Closed lalehsg closed 5 months ago
Hey @lalehsg does it occur frequently? Can you share a sample for which you observe this behavior
it happened 2 times in my sample of 18. these were the only cases that llm made up answer without having proper context though. i assume it will happen again if this situation happens. this is an example:
question: What should be included in a new hire's Welcome Kit?
answer:
Note: The context information provided does not contain specific information about what should be included in a new hire's Welcome Kit, the above answer is based on general practices and common items included in a Welcome Kit.
context: ['N']
g truth: A new hire's Welcome Kit should include a calendar for the first two weeks, an overview of the area, an organization chart, a phone directory, and materials unique to the individual's role.
Hope this info helps. I noticed that when retrieval fails and llm makes an answer starting with "I'm sorry..." or "i'm unable ..." the metric comes back as zero or close to zero by gprt3.5 and NaN by GPT4. Based on your comment on my other question, NaN is the correct value.
i actually realized sth. this is probably not Ragas issue. i can avoid confusing the metric by not calling the llm at all when the context is not retrieved and just print out "sorry i'm not able to... ".
I also encountered this problem, and I think it's a bug.
[ ] I have checked the documentation and related resources and couldn't resolve my bug.
Describe the bug I have noticed that in some cases when the retrieved context is empty and the llm has made up an answer, the returned faithfulness is set to 1. this happens with both GPT3.5 turbo and GPT4 as llm judges.

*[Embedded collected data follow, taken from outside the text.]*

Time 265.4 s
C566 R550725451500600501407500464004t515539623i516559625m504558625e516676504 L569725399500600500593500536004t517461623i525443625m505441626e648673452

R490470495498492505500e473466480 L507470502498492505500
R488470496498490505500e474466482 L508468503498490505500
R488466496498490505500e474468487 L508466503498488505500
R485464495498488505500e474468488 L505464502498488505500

Looking into the code, i believe the problem is in the NLI part. I think if you add an example here https://github.com/explodinggradients/ragas/blob/4c31c0f12fd0c4e945ba2e1bad78181f72b92c49/src/ragas/metrics/_faithfulness.py#L56 and instruct the llm to return 0 when the context is empty, it can fix the issue.
Ragas version: Python version:
Code to Reproduce an example with no context and some madeup answer by llm that doesn't start with "i'm sorry" or "i'm unable"
Error trace
Expected behavior i expect to get zero for the faithfulness metric.
Additional context Add any other context about the problem here.